Mass spectrometry (MS) was once a technique for physicists and chemists, but today it's increasingly important for biological studies. For example, during the 1990s, it was discovered that MS could be used to identify gelseparated proteins using much smaller samples than are required by other chemical techniques. Since then, further technological advances have established MS as the definitive tool for studying the primary structure of proteins and as a key technology in proteomics. A problem, though, is that biologists often do not have the background to critically interpret the results of more challenging MS experiments. So, on page 699, Hanno Steen and Matthias Mannexplain the principles of MS-based peptide sequencing that are important to appreciate and interpret the outcome of proteomics experiments.
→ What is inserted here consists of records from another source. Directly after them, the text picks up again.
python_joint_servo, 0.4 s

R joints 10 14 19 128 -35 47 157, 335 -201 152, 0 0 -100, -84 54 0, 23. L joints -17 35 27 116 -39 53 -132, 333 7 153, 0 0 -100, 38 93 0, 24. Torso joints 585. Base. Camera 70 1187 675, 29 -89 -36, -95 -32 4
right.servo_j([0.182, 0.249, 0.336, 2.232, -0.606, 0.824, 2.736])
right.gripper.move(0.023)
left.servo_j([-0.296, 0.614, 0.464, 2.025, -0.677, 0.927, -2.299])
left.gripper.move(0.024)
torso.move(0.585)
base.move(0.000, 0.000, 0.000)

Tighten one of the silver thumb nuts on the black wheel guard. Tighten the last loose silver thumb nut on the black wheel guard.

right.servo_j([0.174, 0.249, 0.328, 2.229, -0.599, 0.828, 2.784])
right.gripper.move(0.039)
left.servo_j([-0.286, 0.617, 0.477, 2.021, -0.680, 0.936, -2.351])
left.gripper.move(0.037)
Furthermore, on page 763, Alisdair R. Fernie, Richard N. Trethewey, Arno J. Krotzky and Lothar Willmitzer describe another application of MS — in the measurement of metabolites for metabolite profiling.
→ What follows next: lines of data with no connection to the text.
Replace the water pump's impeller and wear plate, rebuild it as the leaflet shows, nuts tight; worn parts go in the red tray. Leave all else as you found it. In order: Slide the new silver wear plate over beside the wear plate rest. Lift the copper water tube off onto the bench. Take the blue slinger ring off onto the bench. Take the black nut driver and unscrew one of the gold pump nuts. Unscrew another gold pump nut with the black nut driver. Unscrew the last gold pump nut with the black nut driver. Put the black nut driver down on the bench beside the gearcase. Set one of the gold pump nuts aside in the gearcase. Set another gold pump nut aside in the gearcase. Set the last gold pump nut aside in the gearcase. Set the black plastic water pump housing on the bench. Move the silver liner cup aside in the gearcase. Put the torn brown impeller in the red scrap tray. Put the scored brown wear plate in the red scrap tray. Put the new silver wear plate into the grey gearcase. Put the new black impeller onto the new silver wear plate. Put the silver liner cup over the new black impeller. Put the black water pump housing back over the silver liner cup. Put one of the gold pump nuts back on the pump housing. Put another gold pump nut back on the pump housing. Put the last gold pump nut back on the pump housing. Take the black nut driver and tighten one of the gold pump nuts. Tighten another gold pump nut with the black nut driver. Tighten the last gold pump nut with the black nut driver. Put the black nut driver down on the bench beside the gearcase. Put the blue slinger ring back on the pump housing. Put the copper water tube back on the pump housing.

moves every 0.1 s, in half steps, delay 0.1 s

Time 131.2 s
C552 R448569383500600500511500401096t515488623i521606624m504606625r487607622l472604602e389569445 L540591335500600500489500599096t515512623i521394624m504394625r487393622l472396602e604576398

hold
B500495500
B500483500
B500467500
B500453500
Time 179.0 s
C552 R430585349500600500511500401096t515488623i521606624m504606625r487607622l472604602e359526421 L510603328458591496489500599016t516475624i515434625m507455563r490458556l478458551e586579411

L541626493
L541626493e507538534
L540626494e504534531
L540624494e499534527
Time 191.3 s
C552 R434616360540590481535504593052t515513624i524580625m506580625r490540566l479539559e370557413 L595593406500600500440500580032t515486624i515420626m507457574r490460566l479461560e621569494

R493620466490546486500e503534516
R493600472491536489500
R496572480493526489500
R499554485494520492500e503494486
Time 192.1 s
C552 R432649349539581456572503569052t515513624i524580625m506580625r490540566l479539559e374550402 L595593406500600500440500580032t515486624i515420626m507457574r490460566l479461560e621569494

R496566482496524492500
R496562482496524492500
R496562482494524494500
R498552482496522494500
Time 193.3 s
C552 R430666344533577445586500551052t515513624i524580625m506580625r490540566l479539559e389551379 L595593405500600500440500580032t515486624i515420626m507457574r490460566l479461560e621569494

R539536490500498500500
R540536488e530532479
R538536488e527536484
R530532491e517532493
Another important and influential discovery of the 1990s was the identification of aquaporins — molecular water channels. As described by Landon S. King, David Kozono and Peter Agre on page 687, recognition of the unique properties of the aquaporins led to a paradigm shift in our consideration of membrane permeability, and the Nobel Prize in Chemistry 2003 was awarded to Peter Agre in recognition of this discovery.

Finally, this month we celebrate our Series of articles on plant cell biology, which appeared throughout 2004, with a Web Focus (see http://www.nature.com/nrm/focus/plant_biology ).We conclude the Series for now with a Review on intercellular communication in plants by William J. Lucas and Jung-Youn Lee (see page 712), and all the articles from the Series will be freely accessible online throughout September.